Hence, the original speed of the train is 40 km/hr.

Q.9     Two water taps together can fill a tank in $9{3 \over 8}$ hours. The tap of larger diameter takes 10 hours less than the smaller one to fill the tank separately. Find the time in which each tap can separately fill the tank.
Sol.        Let the smaller tap takes x hours to fill the tank. So, the larger tap will take (x – 10) hours to fill the tank.
Therefore, Portion of the tank filled by the larger tap in one hours $= {1 \over {x - 10}}$
$\Rightarrow$ Portion of the tank filled by the larger tap $9{3 \over 8}\,hours$
i.e., ${{75} \over 8}\,hours = {1 \over {x - 10}} \times {{75} \over 8}$
Similarly, portion of the tank filld by the smaller tap in ${{75} \over 8}hours = {1 \over x} \times {{75} \over 8}$
Since it is given that the tank is filled in ${{75} \over 8}hours$
Therefore, ${{75} \over {8\left( {x - 10} \right)}} + {{75} \over {8x}} = 1$
$\Rightarrow$ ${1 \over {x - 10}} + {1 \over x} = {8 \over {75}}$
$\Rightarrow$ ${{x + x - 10} \over {x\left( {x - 10} \right)}} = {8 \over {75}}$
$\Rightarrow$ $75\left( {2x - 10} \right) = 8x\left( {x - 10} \right)$
$\Rightarrow$ $150x - 750 = 8{x^2} - 80x$
$\Rightarrow$ $8{x^2} - 230x + 750 = 0$
$\Rightarrow$ $4{x^2} - 115x + 375 = 0$
$\Rightarrow$ $4{x^2} - 100x - 15x + 375 = 0$
$\Rightarrow$ $4x\left( {x - 25} \right) - 15\left( {x - 25} \right) = 0$
$\Rightarrow$ $\left( {x - 25} \right)\left( {4x - 15} \right) = 0$
$\Rightarrow$ $x - 25 = 0\,\,\,or\,\,4x - 15 = 0$
$\Rightarrow$ $x = 25\,\,\,or\,\,{{15} \over 4}$
Therefore, $x = 25\,\,as\,x = \,{{15} \over 4}$ is inadmissible
Hence, the larger tap fills the tank in 15 hours and the smaller tap takes 25 hours to fill the tank.

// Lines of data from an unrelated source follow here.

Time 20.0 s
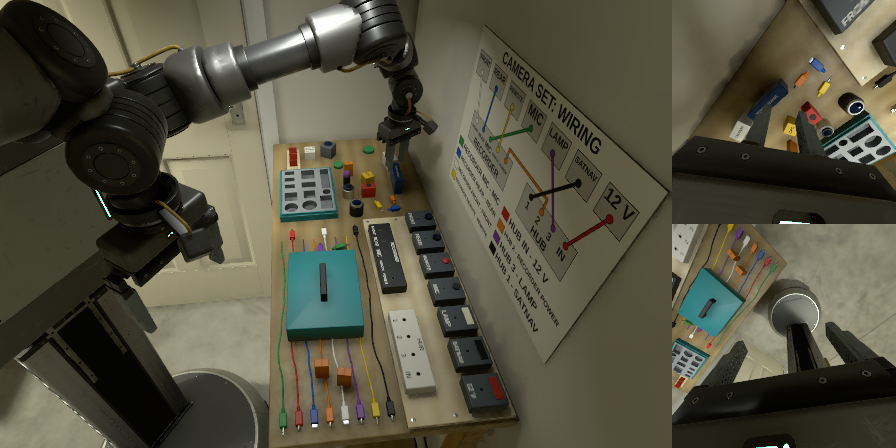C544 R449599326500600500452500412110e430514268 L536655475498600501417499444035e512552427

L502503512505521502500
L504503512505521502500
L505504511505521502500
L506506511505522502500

Q.10      An express train takes 1 hour less than a passenger train to travel 132 km between Mysore and Bangalore (without taking into consideration the time they stop at intermediate stations). If the average speed of the express train is 11 km/h more than that of the passenger train, ,find the average speed of the two trains.
Sol.      Let the speed of the express train be x km/hr.

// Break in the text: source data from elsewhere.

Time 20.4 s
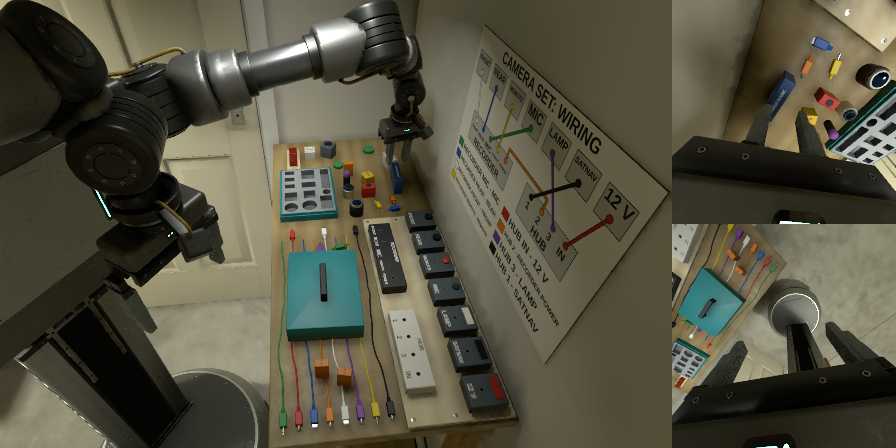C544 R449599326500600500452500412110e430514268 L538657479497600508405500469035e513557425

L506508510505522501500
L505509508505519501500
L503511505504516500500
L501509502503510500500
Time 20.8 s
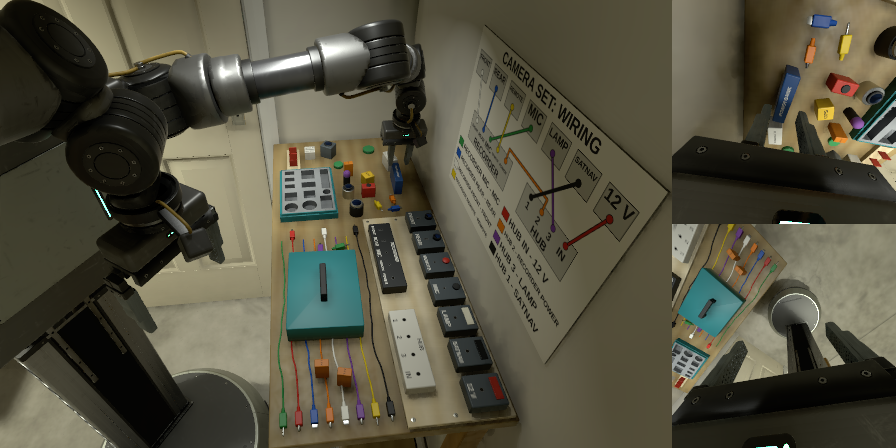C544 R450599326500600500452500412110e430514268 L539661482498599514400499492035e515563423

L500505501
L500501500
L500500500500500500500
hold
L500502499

Then, the speed of the passenger train is (x – 11) km/hr
Distance to be covered by train = 132
Time taken by express train $= {{132} \over x}hours$ and, time taken by the passenger train $= {{132} \over {x - 11}}$
By the given condition, ${{132} \over {x - 11}} - {{132} \over x} = 1$
$\Rightarrow$ $132x - 132x + 1452 = {x^2} - 11x$
$\Rightarrow$ ${x^2} - 11x - 1452 = 0$
$\Rightarrow$ ${x^2} - 44x + 33x - 1452 = 0$
$\Rightarrow$ $x\left( {x - 44} \right) + 33\left( {x - 44} \right) = 0$
$\Rightarrow$ $\left( {x - 44} \right)\left( {x + 33} \right) = 0$
$\Rightarrow$ $x = 44\,$
or $x = - 33\,$
But x cannot be negative. Therefore, x = 44
Therefore, Speed of express train = 44 km/hr
and, speed of passenger train = (44 – 11) km/hr = 33 km/hr.

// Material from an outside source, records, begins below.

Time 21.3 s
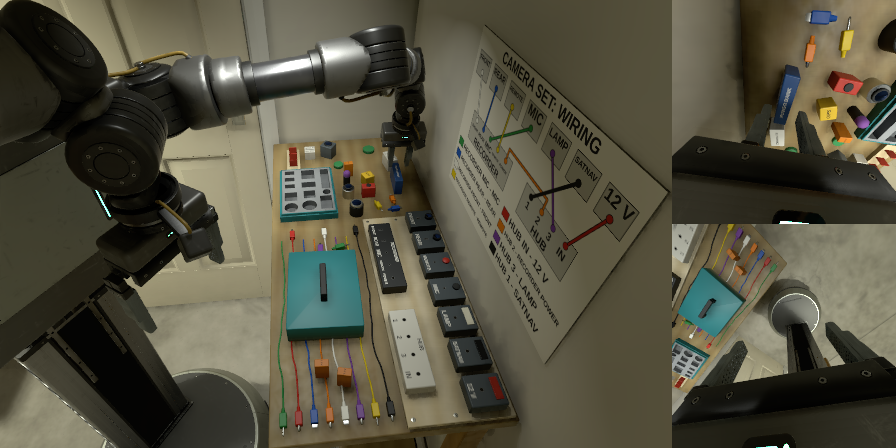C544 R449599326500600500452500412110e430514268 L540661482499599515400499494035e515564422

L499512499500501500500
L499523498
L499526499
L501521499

Q.11     Sum of the areas of two squares is $468\,{m^2}$. If the difference of their perimeters is 24 m, find the sides of the two squares.
Sol.       Let the sides of the squares be x and y metres (x > y).
According to question :
${x^2} + {y^2} = 468$ ... (1)
and $4x - 4y = 24$
$\Rightarrow$ $x - y = 6$ ... (2)
Putting x = y + 6 in (1), we get ${\left( {y + 6} \right)^2} + {y^2} = 468$
$\Rightarrow {y^2} + 12y + 36 + {y^2} = 468$
$\Rightarrow$ $2{y^2} + 12y + 36 - 468 = 0$
$\Rightarrow 2{y^2} + 12y - 432 = 0$
$\Rightarrow$ ${y^2} + 6y - 216 = 0$
$\Rightarrow$ ${y^2} + 18y - 12y - 216 = 0$
$\Rightarrow$ $y\left( {y + 18} \right) - 12\left( {y + 18} \right) = 0$
$\Rightarrow$ $\left( {y + 18} \right)\left( {y - 12} \right) = 0$
$\Rightarrow$ $y = - 18\,\,\,\,or\,\,\,y = 12$
But y cannot be negative. Therefore, y = 12
Therefore, x = y + 6 = 12 + 6 = 18
Therefore, The sides of the squares are 18 m and 12 m.